The Deer Valley estate is a synonym for trouble, even though outwardly it’s pleasant enough. A high escarpment rises around the edge of it like the rim of some gigantic broken bowl, whose absent fourth side leads down through a tangle of houses and flats to the older part of town, and the ocean. Five thousand years ago this was a valley and there were deer – giant antlered varieties, chewing the vegetation whilst keeping watch for wolves or hunters. If they were here now, the deer would have to watch out for that kid on the mini-moto, too, ducking their heads as he comes leaping over the crest of the landscaped communal garden.
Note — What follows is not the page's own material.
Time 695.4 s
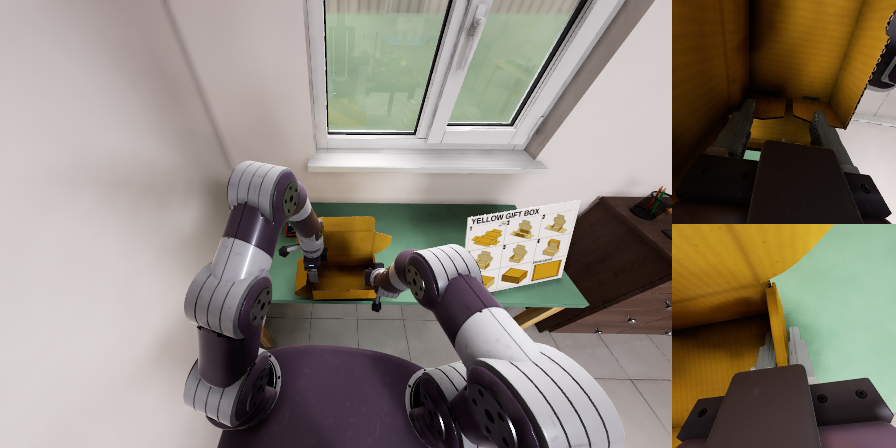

You have to admire the kid’s toughness. It’s been horribly wet all day, and now the rain has settled into an endless flow of super-saturating fog. No-one else is out.
I’m working on the car, called out to a woman who lives on Deer Valley. Because of the tortuous road layout, I can’t drive up to her door. Instead, I have to walk across the park area, timing my crossing with mini-Knievel, who I have to admit, is pretty good on that thing. I’d wave if I didn’t have so many bags.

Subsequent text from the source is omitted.